Feminist groups decided that Pistorius was the

global symbol of male violence

, without stopping to see that before that moment of madness on February 14, 2013, an incident in which he had assaulted a woman had never been heard of.

It was even said that he was racist, when the truth is that

he adored Nelson Mandela

and his fellow black Paralympians adored him.

Here is another phenomenon of our times.

Whether in the political or social field, huge numbers of people adopt fanatical positions without knowing what they are talking about.

Third, the black judge who led the Pistorius trial, with a reputation for being ruthless with men who assault women, believed the version of the white athlete.

She found him

guilty of involuntary manslaughter

, which, of course, did not change the perception of most of those who needed to be convinced that Pistorius was the epitome of the violent macho.

Fourth, an appeals court led by a white judge

overturned the judge's verdict and convicted him of voluntary manslaughter

.

But not the voluntary manslaughter of Reeva Steenkamp.

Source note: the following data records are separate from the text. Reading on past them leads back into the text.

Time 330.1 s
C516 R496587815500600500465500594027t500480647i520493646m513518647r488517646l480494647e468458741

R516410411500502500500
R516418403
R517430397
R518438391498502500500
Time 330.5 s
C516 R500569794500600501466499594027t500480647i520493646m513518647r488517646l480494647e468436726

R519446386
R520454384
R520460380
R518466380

That was never remotely verified.

A possible motive was never established, rather the opposite as they were preparing to move to Johannesburg together.

South African Óscar Pistorius was the first amputee athlete to participate in the Olympic Games.

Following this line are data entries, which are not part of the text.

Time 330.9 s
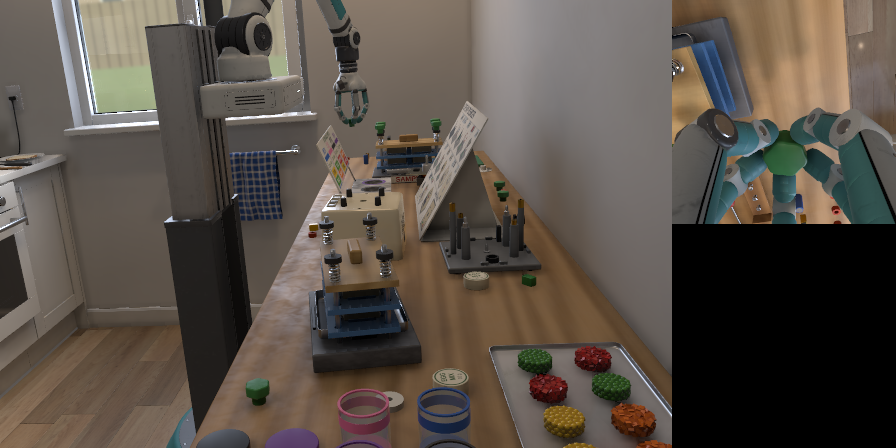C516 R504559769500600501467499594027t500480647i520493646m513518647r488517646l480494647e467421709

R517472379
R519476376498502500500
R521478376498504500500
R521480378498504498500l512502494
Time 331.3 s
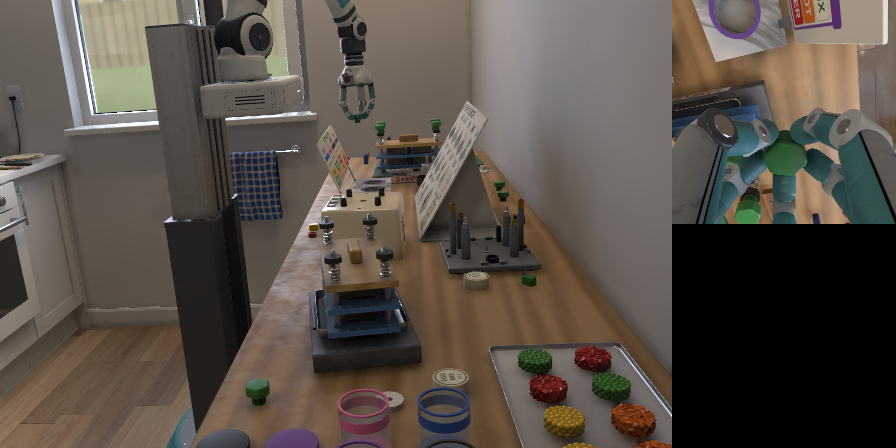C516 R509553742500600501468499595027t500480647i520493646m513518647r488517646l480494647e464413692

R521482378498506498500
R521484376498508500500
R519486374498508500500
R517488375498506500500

He competed in one of the qualifying rounds of the London 2012 400 meter event. (EFE)

Fifth, I, who was present in court during the half year that the initial trial lasted, understand the judge's verdict.

I understand this not only because of the weakness of the prosecutor's evidence, which sought to argue that Reeva's death had been intentional, but also because of the emotion aroused by the spectacle of a clearly sorrowful Pistorius.

She cried from start to finish, many times adding howls to her tears of despair

.

Because I know South Africa well, I know, as did the judge, that in such a violent country the paranoia displayed by Pistorius, his fear that there was an armed intruder in his home, was inordinate but not incomprehensible considering the fact that at that time moment he was wobbling on the knuckles of his amputated legs.

That being said, I understand the appellate court because logic says that by thinking there was a human being in the bathroom, he should have known he was shooting to kill.

What nobody knows, except Pistorius, is if he wanted to kill his girlfriend or not.

I have been asked my opinion a thousand times.

Until now, taking refuge in the happy journalistic objectivity, I had said that I did not know.

But what I feel in my bones after having studied the case and having talked to Pistorius during the trial more than any other journalist, is that he

was very in love with Reeva, that he panicked, that he did not want to kill her

.

That what this sad story is about is a double tragedy, for the victim and for the one who killed her.

The pain that Pistorius will live with for the rest of his days will be much worse, I think, than any prison sentence.

He did not coldly plan the death of his girlfriend, he is not a serial killer, he is not a Putin who kills mercilessly year after year after year.

He had a moment of madness, caused by a sudden confluence of random circumstances.

Nothing else.

He does not deserve the eternal stigma of the murderer

.

Like many who have been lynched by public opinion, he deserves a degree of sympathy.